⁴ Department of Diabetes, Central Clinical School, Monash University, Melbourne, Australia.
⁵ Centre for Eye Research Australia, Royal Victorian Eye and Ear Hospital, East Melbourne, Australia; Ophthalmology, Department of Surgery, University of Melbourne, Melbourne, Australia.
⁶ Northern Health Epping, Epping, Australia.
⁷ Baker Heart and Diabetes Institute, Melbourne, Australia; School of Public Health and Preventive Medicine, Monash University, Melbourne, Australia. Electronic address: julian.sacre@baker.edu.au.
⁸ Baker Heart and Diabetes Institute, Melbourne, Australia; School of Life Sciences, La Trobe University, Melbourne, Australia.

PMID: 38551531
DOI: 10.1053/j.ajkd.2023.12.018

Abstract

Rationale & objective: Evidence has demonstrated that albuminuria is a key diagnostic and prognostic marker of diabetic chronic kidney disease, but the impact of its day-to-day variability has not been adequately considered. This study quantified within-individual variability of albuminuria in people with type 2 diabetes to inform clinical albuminuria monitoring.
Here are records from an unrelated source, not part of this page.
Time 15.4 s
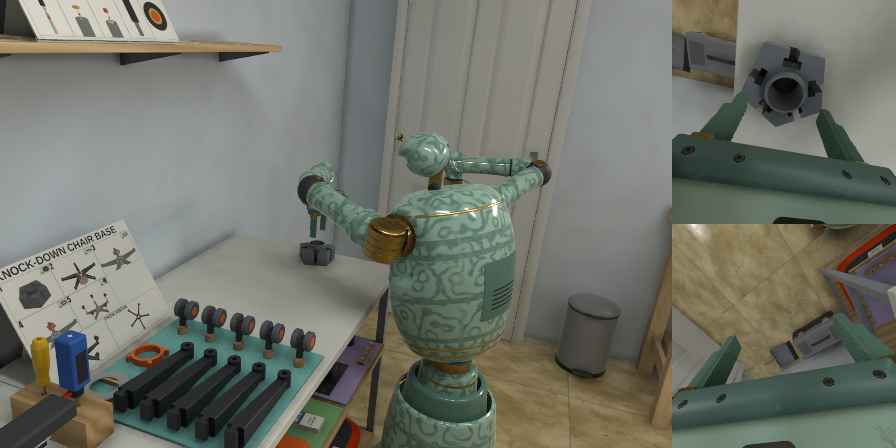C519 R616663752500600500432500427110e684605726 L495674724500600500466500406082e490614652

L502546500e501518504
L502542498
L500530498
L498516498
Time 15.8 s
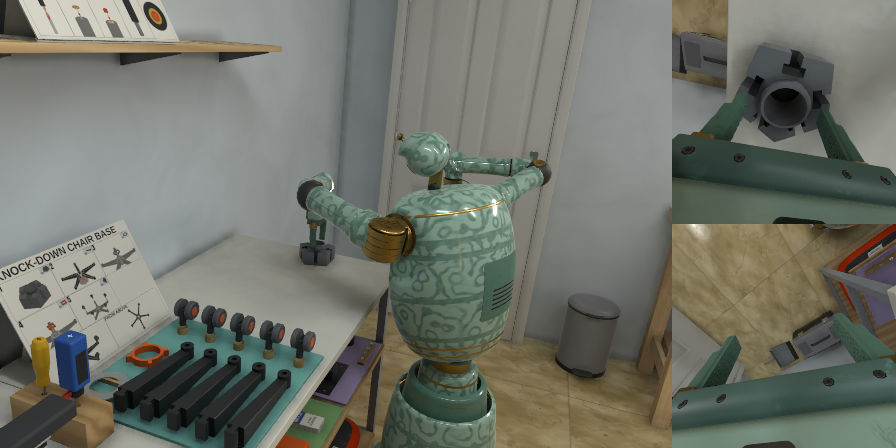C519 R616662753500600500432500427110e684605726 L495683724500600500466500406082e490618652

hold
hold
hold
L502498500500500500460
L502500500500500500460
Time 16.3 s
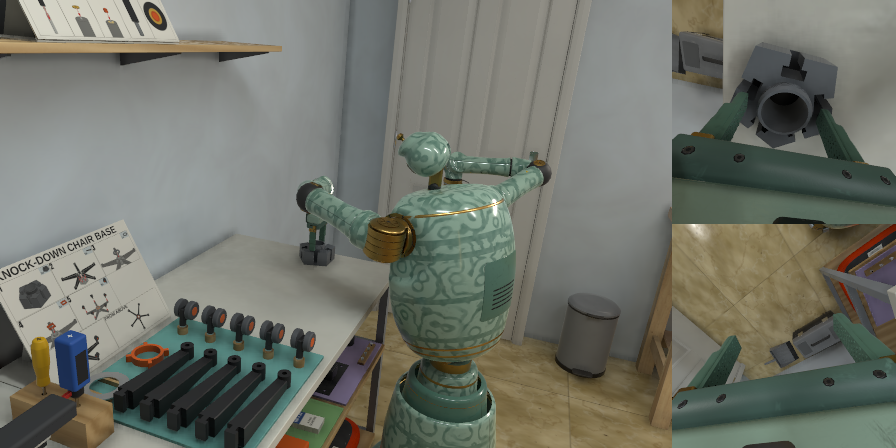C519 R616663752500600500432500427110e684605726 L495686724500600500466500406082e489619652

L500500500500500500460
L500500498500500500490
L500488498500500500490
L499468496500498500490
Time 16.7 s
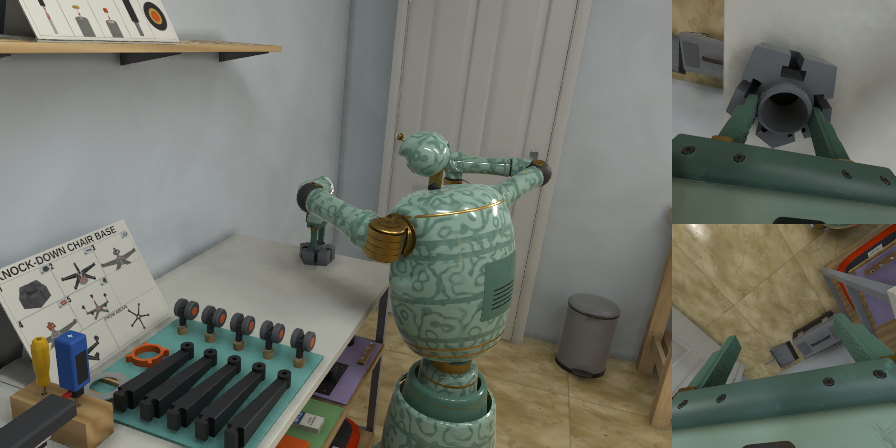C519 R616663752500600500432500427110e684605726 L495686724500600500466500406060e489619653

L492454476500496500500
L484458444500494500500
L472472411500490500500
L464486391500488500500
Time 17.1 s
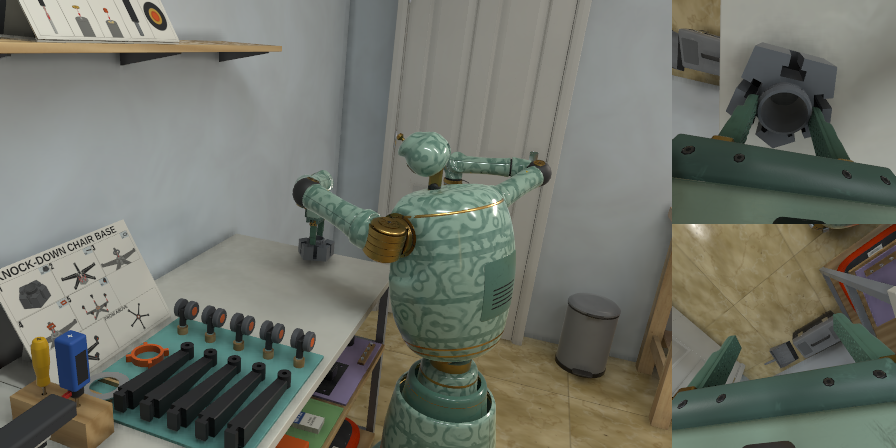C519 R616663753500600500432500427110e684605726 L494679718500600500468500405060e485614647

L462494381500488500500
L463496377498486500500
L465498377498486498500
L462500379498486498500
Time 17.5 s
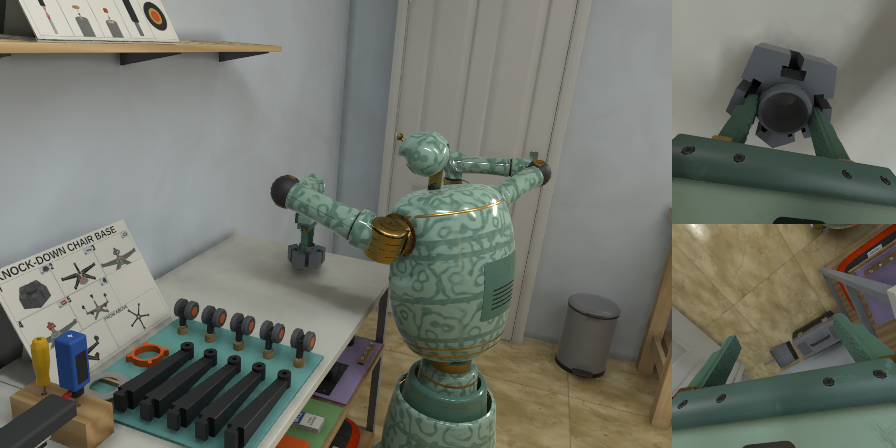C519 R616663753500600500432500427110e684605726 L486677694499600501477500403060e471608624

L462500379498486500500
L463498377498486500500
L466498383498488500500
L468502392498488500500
Study design: Descriptive cross-sectional analysis.

Setting & participants: People with type 2 diabetes (n=826, 67.1 [IQR, 60.3-72.4] years, 64.9% male) participating in the Progression of Diabetic Complications (PREDICT) cohort study.

Exposure: Four spot urine collections for measurement of urinary albumin-creatinine ratio (UACR) within 4 weeks.

Outcome: Variability of UACR.

Analytical approach: We characterized within-individual variability (coefficient of variation [CV], 95% limits of random variation, intraclass correlation coefficient), developed a calculator displaying probabilities that any observed difference between a pair of UACR values truly exceeded a 30% difference, and estimated the ranges of diagnostic uncertainty to inform a need for additional UACR collections to exclude or confirm albuminuria. Multiple linear regression examined factors influencing UACR variability.

Results: We observed high within-individual variability (CV 48.8%; 95% limits of random variation showed a repeated UACR to be as high/low as 3.78/0.26 times the first). If a single-collection UACR increased from 2 to 5mg/mmol, the probability that UACR actually increased by at least 30% was only 50%, rising to 97% when 2 collections were obtained at each time point. The ranges of diagnostic uncertainty were 2.0-4.0mg/mmol after an initial UACR test, narrowing to 2.4-3.2 and 2.7-2.9mg/mmol for the mean of 2 and 3 collections, respectively. Some factors correlated with higher (female sex; moderately increased albuminuria) or lower (reduced estimated glomerular filtration rate and sodium-glucose cotransporter 2 inhibitor/angiotensin-converting enzyme inhibitor/angiotensin receptor blocker treatment) within-individual UACR variability.

Limitations: Reliance on the mean of 4 UACR collections as the reference standard for albuminuria.

Conclusions: UACR demonstrates a high degree of within-individual variability among individuals with type 2 diabetes. Multiple urine collections for UACR may improve capacity to monitor changes over time in clinical and research settings but may not be necessary for the diagnosis of albuminuria.

Plain-language summary: Albuminuria (albumin in urine) is a diagnostic and prognostic marker of diabetic chronic kidney disease. However, albuminuria can vary within an individual from day to day. We compared 4 random spot urinary albumin-creatinine ratio (UACR) samples from 826 participants. We found that a second UACR collection may be as small as a fourth or as large as almost 4 times the first sample's UACR level. This high degree of variability presents a challenge to our ability to interpret changes in albuminuria. Multiple collections have been suggested as a solution. We have constructed tools that may aid clinicians in deciding how many urine collections are required to monitor and diagnose albuminuria. Multiple urine collections may be required for individual monitoring but not necessarily for diagnosis.

Keywords: Albuminuria; UACR; reliability; reproducibility; type 2 diabetes; urine albumin-creatinine ratio; within-individual variability.